Hole forwards the incriminating e-mails to Lnn as evidence of his innocence. However, forensics determines that the e-mails were sent on time-delay by a modem connected to Hole's missing mobile phone. After Hole uncovers another of Anna's former lovers who could be responsible for both her death and the robberies, Waaler goes after the new suspect to arrest him. However, Waaler, who is revealed to be the arms dealer known as 'The Prince' from the previous novel, kills the suspect on the grounds of 'resisting arrest' to prevent his connection to the arms smuggling ring being uncovered. Hole deciphers the e-mail signature and finds that it stands for "Nemesis," the name of Anna's planned art show and the ancient Greek goddess of retribution. Hole's "hangover" is proven by forensics to be the effects of being drugged. Anna's death was an intricate suicide, which she had plotted to confuse and convict Hole and two other former lovers, all of whom had abandoned her.
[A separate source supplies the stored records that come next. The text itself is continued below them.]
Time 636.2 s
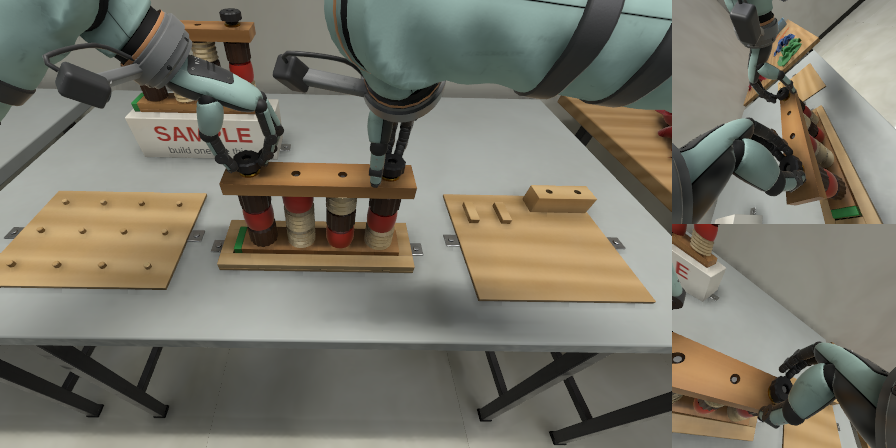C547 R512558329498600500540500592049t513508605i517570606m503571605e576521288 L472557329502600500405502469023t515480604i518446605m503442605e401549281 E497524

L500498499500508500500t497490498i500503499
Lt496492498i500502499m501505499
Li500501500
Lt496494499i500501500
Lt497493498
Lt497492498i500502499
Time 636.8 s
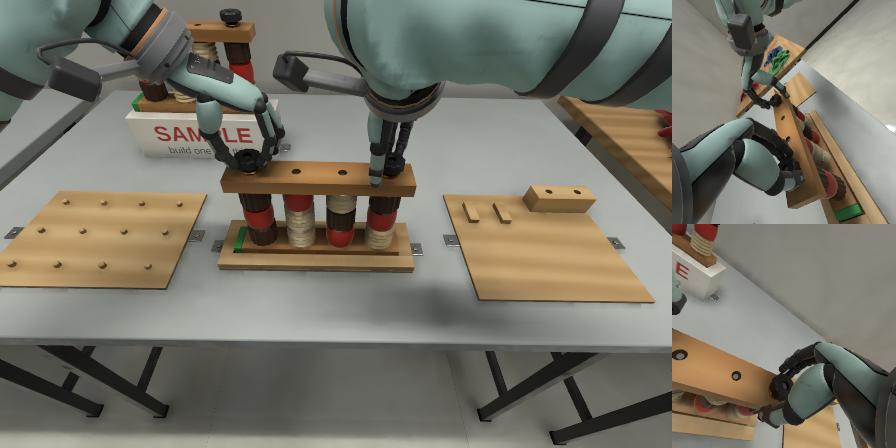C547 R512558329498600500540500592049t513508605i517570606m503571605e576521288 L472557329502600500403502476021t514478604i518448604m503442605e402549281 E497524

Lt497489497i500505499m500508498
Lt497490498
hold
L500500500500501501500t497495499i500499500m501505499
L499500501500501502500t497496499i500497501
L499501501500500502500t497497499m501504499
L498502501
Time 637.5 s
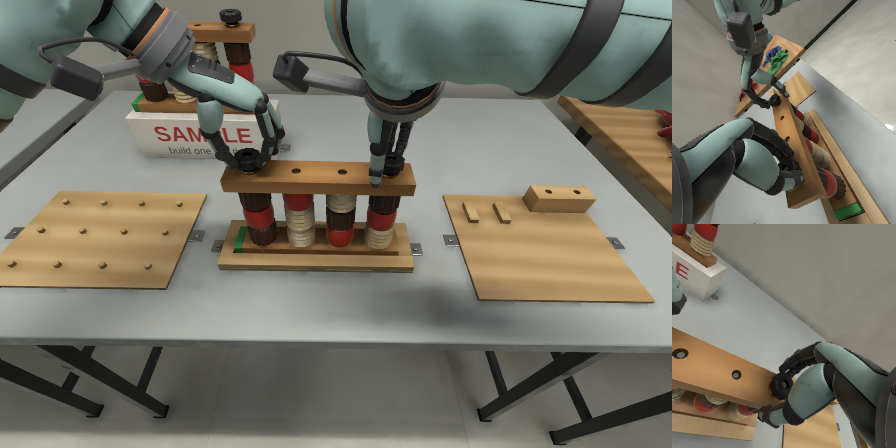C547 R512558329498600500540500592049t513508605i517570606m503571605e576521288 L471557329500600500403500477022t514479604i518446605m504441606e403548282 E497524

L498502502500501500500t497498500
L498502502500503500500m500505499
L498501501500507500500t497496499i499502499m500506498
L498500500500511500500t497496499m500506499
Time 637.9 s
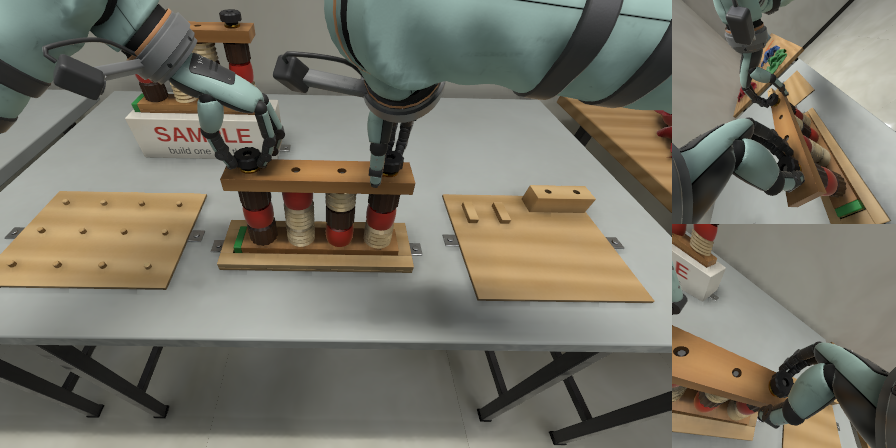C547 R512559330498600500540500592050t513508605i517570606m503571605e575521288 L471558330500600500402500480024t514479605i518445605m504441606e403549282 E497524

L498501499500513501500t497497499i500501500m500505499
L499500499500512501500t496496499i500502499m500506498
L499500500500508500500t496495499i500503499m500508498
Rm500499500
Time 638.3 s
Following Hole's exoneration for Anna's death, he and Lnn deduce that the robber is the widowed husband of the first robbery's murder victim, and that he killed his wife following her decision to leave him and elope with his older brother, who was the first suspect that had been found dead in Brazil. Following a dangerous confrontation in which Harry is wounded and Lnn is almost killed, the perpetrator is finally apprehended. Thanks to Raskol's contacts, Rakel wins custody of Oleg and returns to Norway with him. With the closure of the cases Harry has discovered a new witness in the murder of his former colleague, Ellen Gjelten. The witness may have seen Ellen's murderer with the Prince. Hole shows the witness a picture of who he now suspects the Prince to be: Tom Waaler.

Translation



As with other Harry Hole novels, the novel was translated from Norwegian into English by Don Bartlett.